Le logiciel de la Cour des Comptes ne change pas ! Un rapport publié en début d’année nous en dit long sur la vision que l’institution déploie de la prise en charge à domicile des patients. Décryptage :
Les Sages de la rue Cambon ont publié, en début d’année, un rapport sur « Les services de soins à domicile ». Le sous-titre – « Une offre à développer dans une stratégie territorialisée de gradation des soins » – en augure le contenu. A des degrés divers, ces quatre catégories de services – Services de soins infirmiers à domicile (Ssiad), Services polyvalents d’aide et de soins à domicile (Spasad), Services d’éducation spéciale et de soins à domicile (Sessad) et Services d’accompagnement médico-social pour adultes handicapés (Samsah) – sont présentés comme l’alpha et l’oméga du virage ambulatoire. Les Idel, eux, ont avant tout vocation à être à leur… service.

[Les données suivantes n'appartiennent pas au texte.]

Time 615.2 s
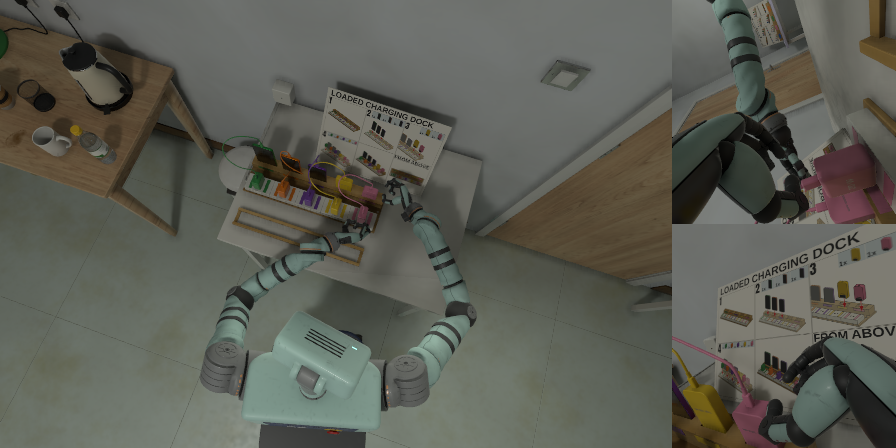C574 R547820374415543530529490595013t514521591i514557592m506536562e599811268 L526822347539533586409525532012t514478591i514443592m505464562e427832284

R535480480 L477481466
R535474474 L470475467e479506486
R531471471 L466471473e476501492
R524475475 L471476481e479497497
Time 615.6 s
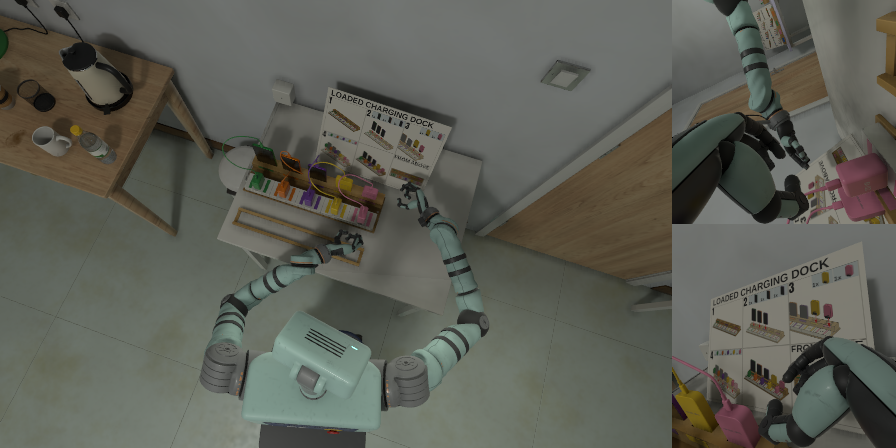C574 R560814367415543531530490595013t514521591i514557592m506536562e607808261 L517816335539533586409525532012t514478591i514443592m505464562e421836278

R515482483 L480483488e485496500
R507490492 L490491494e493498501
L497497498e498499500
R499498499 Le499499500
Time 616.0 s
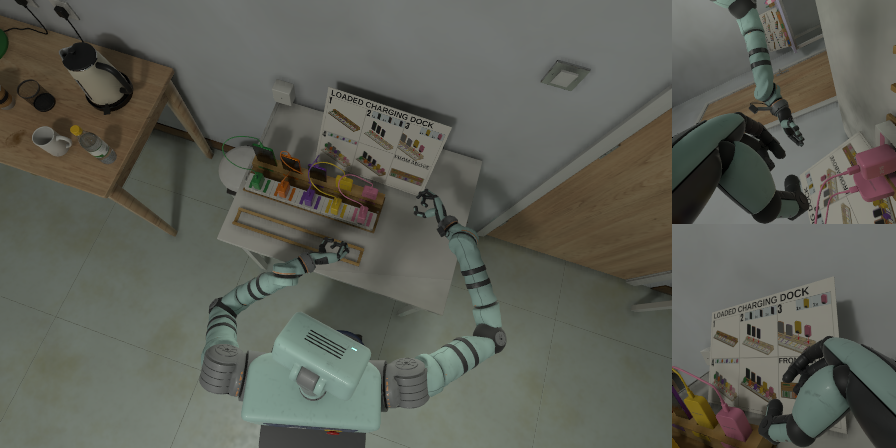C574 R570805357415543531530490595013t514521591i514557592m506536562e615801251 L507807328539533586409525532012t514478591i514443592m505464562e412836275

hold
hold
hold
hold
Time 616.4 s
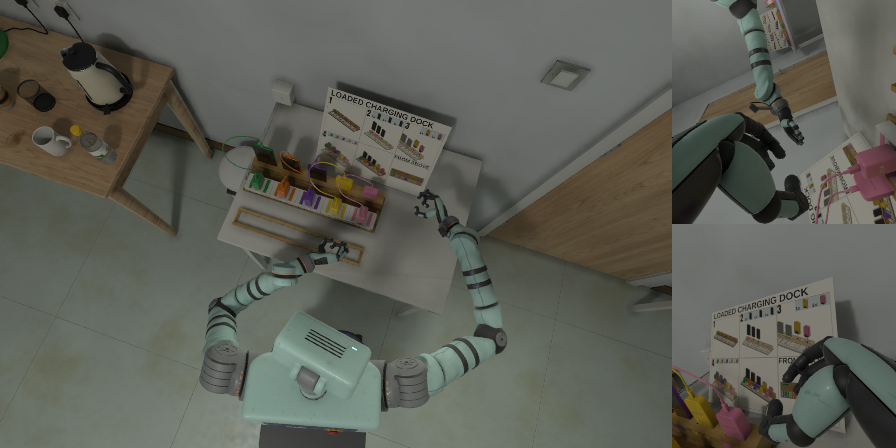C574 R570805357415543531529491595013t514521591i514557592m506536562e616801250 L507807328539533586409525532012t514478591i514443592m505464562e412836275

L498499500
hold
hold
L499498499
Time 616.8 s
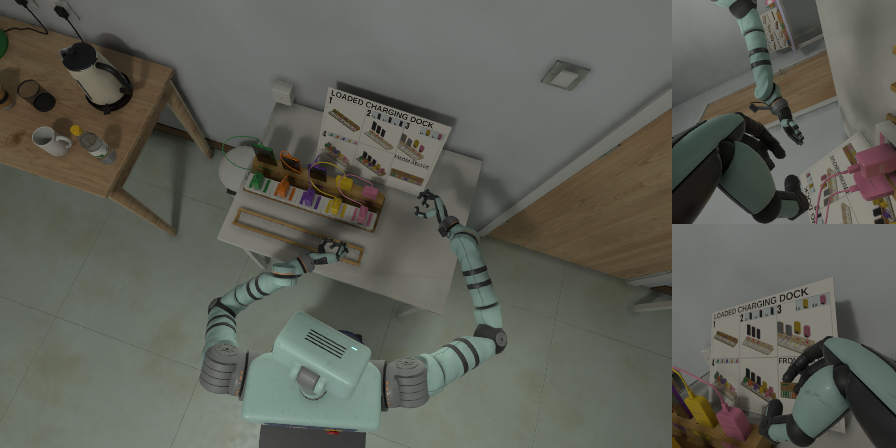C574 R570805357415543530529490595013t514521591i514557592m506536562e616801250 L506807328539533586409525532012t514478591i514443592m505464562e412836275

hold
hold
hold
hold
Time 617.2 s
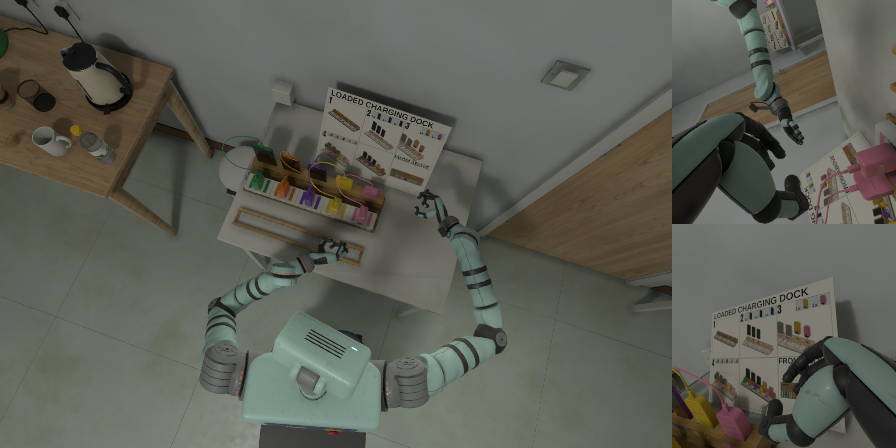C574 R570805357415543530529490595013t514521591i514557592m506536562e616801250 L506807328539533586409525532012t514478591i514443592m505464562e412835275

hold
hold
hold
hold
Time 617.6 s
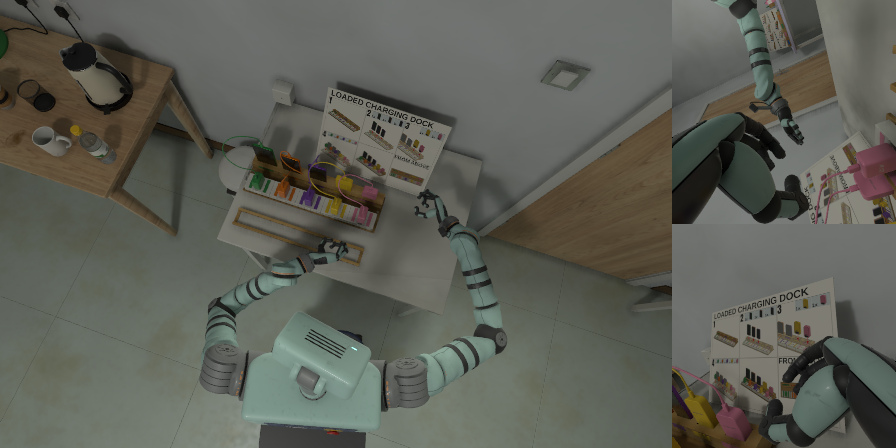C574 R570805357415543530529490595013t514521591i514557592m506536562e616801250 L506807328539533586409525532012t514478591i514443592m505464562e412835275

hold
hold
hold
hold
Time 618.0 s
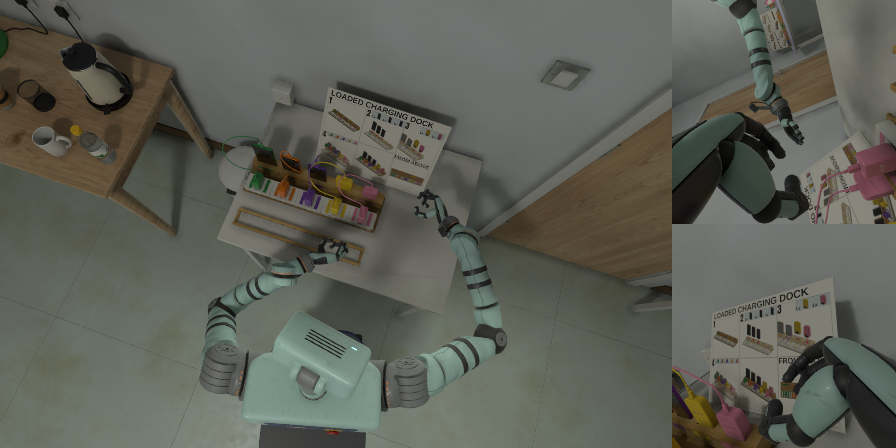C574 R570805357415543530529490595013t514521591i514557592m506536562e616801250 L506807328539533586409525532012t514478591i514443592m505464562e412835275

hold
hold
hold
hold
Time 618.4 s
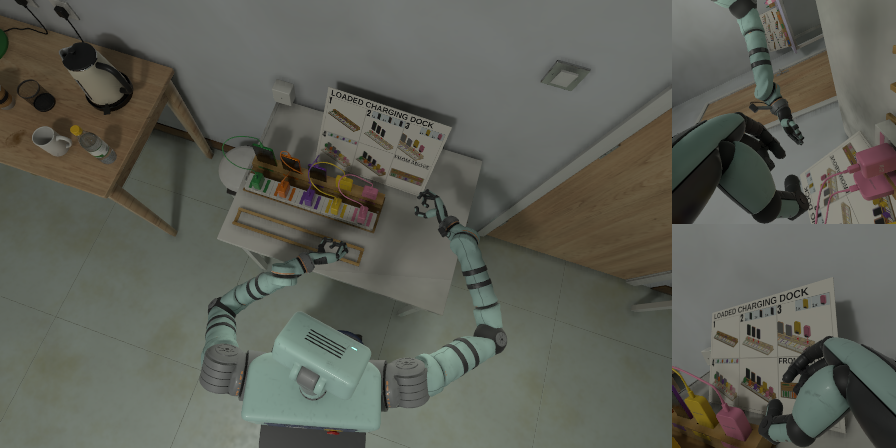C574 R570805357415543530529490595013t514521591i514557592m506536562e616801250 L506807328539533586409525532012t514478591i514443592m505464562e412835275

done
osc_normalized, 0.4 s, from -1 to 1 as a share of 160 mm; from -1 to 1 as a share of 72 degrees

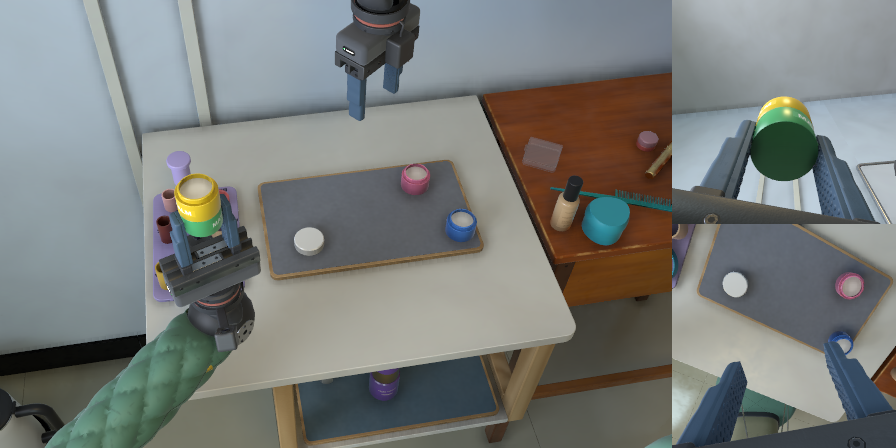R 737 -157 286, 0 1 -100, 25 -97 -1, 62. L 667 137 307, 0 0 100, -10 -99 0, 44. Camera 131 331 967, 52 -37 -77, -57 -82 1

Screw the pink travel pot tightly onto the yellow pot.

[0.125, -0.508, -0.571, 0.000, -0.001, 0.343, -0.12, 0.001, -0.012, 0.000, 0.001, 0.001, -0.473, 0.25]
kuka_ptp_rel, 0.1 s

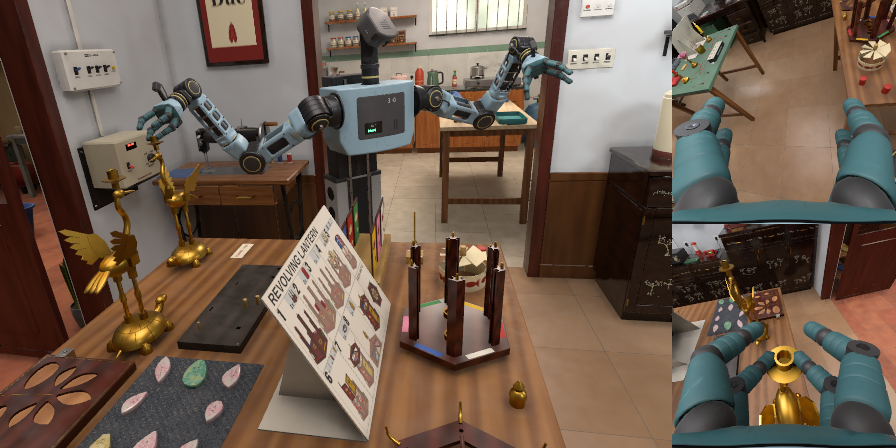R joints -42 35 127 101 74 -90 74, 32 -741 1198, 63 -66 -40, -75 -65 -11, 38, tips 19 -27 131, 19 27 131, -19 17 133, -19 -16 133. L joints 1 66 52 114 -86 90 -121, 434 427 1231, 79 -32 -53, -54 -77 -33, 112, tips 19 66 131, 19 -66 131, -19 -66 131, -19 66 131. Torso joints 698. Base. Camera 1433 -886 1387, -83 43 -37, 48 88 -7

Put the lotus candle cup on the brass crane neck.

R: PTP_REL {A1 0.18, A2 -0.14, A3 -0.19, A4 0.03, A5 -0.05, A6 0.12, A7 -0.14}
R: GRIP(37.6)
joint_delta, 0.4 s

Dès le départ, on sent le traquenard et le parti-pris biaisé lorsque la Cour assure que « le constat d’un coût deux fois moindre pour les dépenses publiques de l’accompagnement à domicile par rapport à la prise en charge en établissement doit être relativisé » dans la mesure où « les coûts publics sont commensurables si l’on restreint la comparaison aux soins techniques (…) en comparant les dépenses publiques moyennes par place entre Ssiad et établissements d’hébergement pour personnes âgées dépendantes (Ehpad) ». Sauf que l’on pourrait, pour ne pas dire devrait, aussi comparer le coût de la prise en charge desdites personnes par les établissements (HAD comprise) et par les Idel en tant que tels et non dans le cadre des Ssiad. Et là, on s’apercevrait que les infirmiers libéraux coûtent nettement moins cher au système de soins. Ce n’est d’ailleurs pas pour rien que la FNI demande depuis plusieurs années l’externalisation des actes infirmiers des forfaits Ssiad.
Un « renforcement de l’offre au sein d’écosystèmes de santé intégrés »
Et même quand ils ont contractualisé avec les Ssiad, les Idel coûtent visiblement trop cher, estime la haute juridiction financière : « L’Ondam des soins de ville constitue un point de fuite qu’il apparaît nécessaire de mettre sous contrôle. En particulier, les dépenses d’Actes infirmiers de soins (AIS) – qui correspondent à des soins d’hygiène – dont la Cour des comptes avait déjà relevé l’inégalité de répartition sur les territoires et souligné la corrélation avec la densité des infirmiers libéraux, doivent faire l’objet d’un encadrement plus ferme. » C’est sûrement aussi pourquoi la Cour prône, au nom d’une soi-disant efficience accrue, une médecine structuro-centrée, y compris en ville. Et donc que les Ssiad sont vantés : ils sont « essentiellement fournisseurs de soins de base et relationnels prodigués par des aides-soignants et permettent une délimitation efficiente des tâches entre les professionnels assurant la prise en charge ». L’idée est que « le renforcement de l’offre sera d’autant plus efficace qu’il s’inscrira dans une logique de gradation des soins et au sein d’écosystèmes de santé intégrés ». Avec qui à la baguette ? Les Agences régionales de santé (ARS), bien sûr, lesquelles « par leur capacité à signer des Contrats d’objectifs et de moyens, détiennent les leviers susceptibles de faciliter une meilleure articulation des interventions auprès des patients et la rationalisation des parcours de soins. Il leur revient d’organiser effectivement ces articulations au sein des bassins de vie. »
Choyer les aides-soignants plus que s’appuyer sur les Idel
Enfin, plus que de s’appuyer sur les Idel, il est prévu, comme c’est dans l’ère du temps, de choyer les aides-soignants et, entre les lignes, d’étendre leur champ de compétences : « L’attractivité́ des services de soins à domicile se pose particulièrement pour les aides- soignants. Il convient de réfléchir à des modes d’organisation du travail et à une amplification de la promotion interne qui donnent des perspectives de carrière à ces professionnels. » Bref, ce rapport est une illustration éclatante de l’incapacité des corps d’État à réfléchir en termes de structures, de hiérarchie et de contrôle. La vieille culture du dirigisme administratif est encore bien présente… malgré des années d’échec et de gabegie.